Sketching the history of trends in art history--from description and biography, to more recent social-historical methods, to the latest wave of postmodernist approaches--Crow sets out a course that affirms the rich and valuable tools of language and methodology developed by generations of art historians while recognizing the important contribution of recent theory in raising the interpretive stakes. The Intelligence of Art offers nothing less than a concrete new way to grasp the infinitely complex operations of human intelligence in artistic form.

About the Author

Formerly Robert Lehman Professor and Chair of the Department of History of Art at Yale University, Thomas Crow is now director of the Getty Research Institute in Los Angeles.


Reviews

"Crow has presented a rare set of reflections that might be termed a Bildungsroman whose characters are works of art as interpreted by art historians and anthropologists. . . . Immensely challenging to art historians, for whom this book will be a stimulation to rethink the ways art history is created.
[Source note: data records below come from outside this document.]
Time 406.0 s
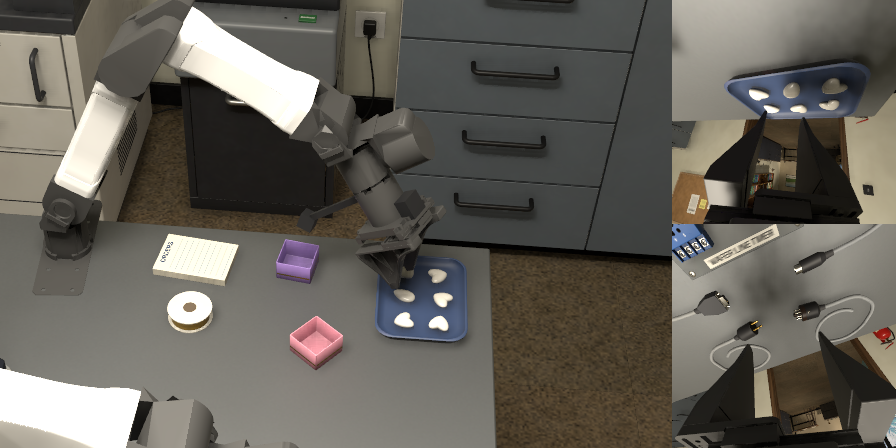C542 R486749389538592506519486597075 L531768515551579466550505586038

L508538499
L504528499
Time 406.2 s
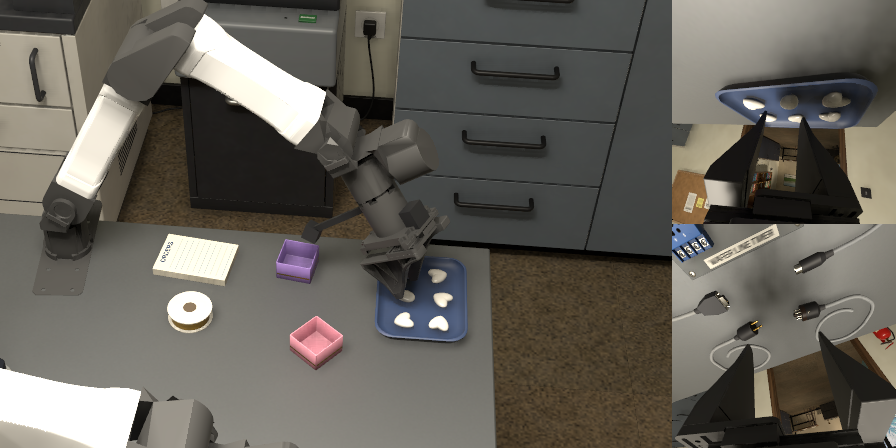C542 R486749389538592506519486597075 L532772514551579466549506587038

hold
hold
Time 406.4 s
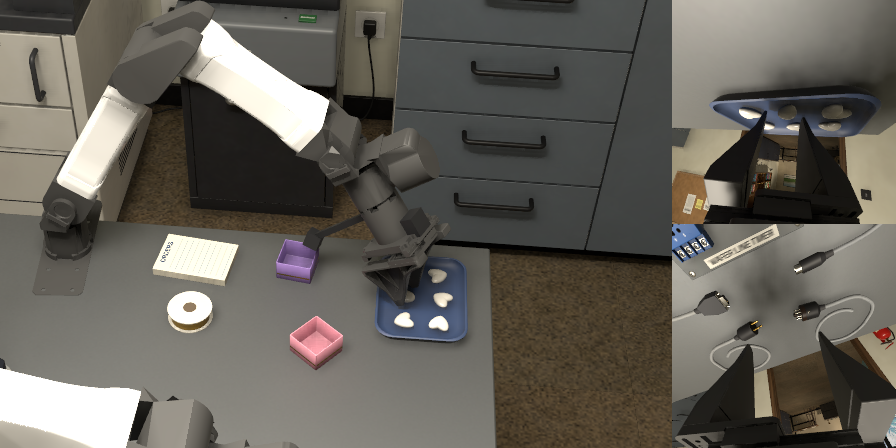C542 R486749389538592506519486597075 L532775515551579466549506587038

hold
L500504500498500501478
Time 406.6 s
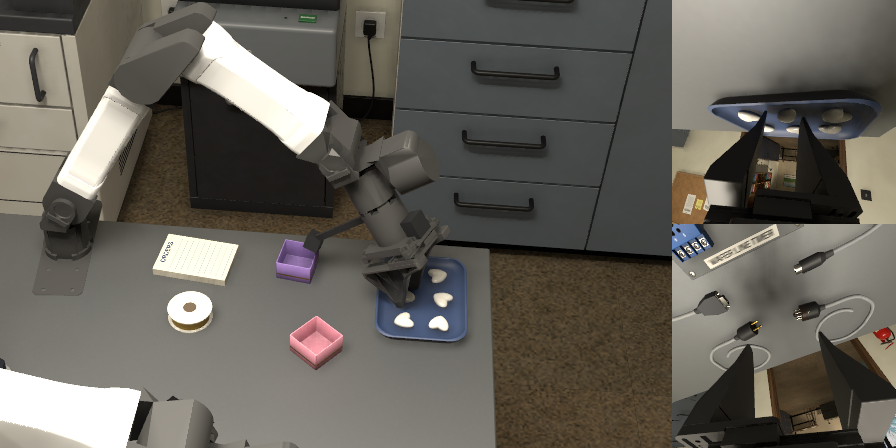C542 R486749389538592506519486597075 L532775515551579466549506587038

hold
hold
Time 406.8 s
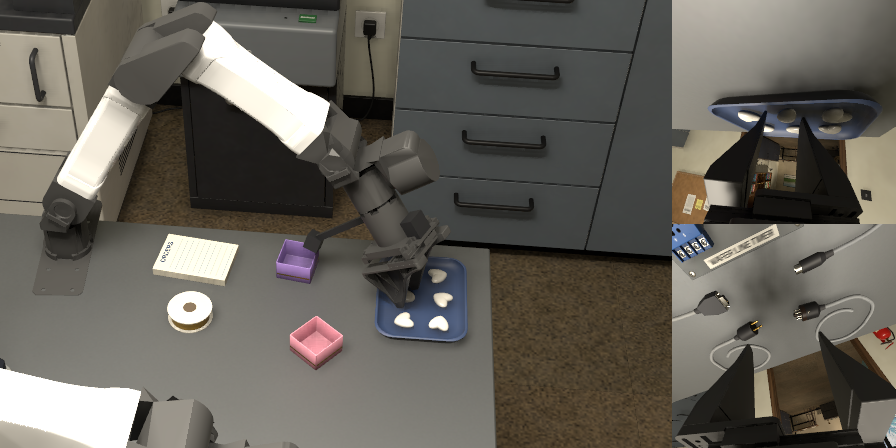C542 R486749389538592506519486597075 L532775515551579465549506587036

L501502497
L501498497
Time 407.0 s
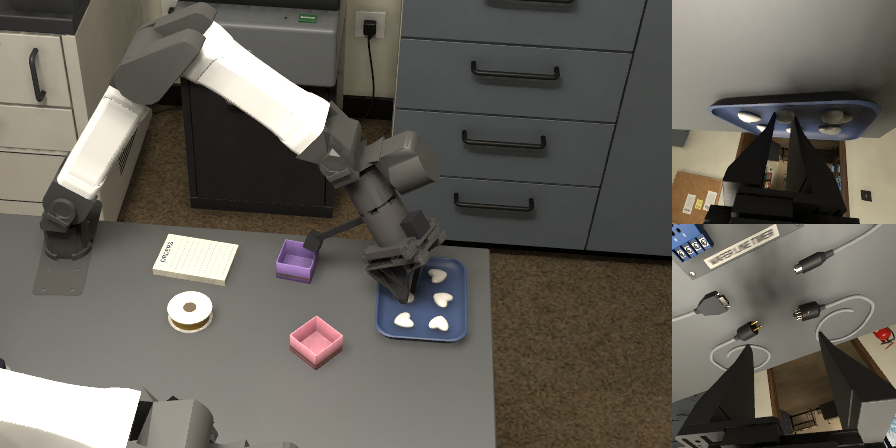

For philosophers, the lectures generate a wealth of questions that can be of great benefit to aesthetics and philosophy of art."
--Journal of Aesthetics and Art Criticism

"This short but flawlessly written and intricately argued book offers a profoundly challenging critique of the current state of art history. It will be essential reading in postgraduate seminars and should contribute to the revitalization of a discipline."
--Times Literary Supplement

"Thomas Crow is one of the most exacting and vigilant of art historians, never prone to following received opinions, methods, or practices. . . . The Intelligence of Art is an attempt to say more generally, but with the precision afforded by individual examples, where the discipline of art history might find promising models."
--CAA.Reviews, College Art Association

"Thomas Crow has written an instant classic of historiography, one that will refuse to stay on its shelf. It will be open on our desks, issuing continual and daunting challenges to our discipline. Crow forces us to consider the history of art history as a living history, with its rich examples of the past as current and active agents of provocation and stimulation. The book will galvanize art historians to think old questions through again and to realize their newness in that rethinking."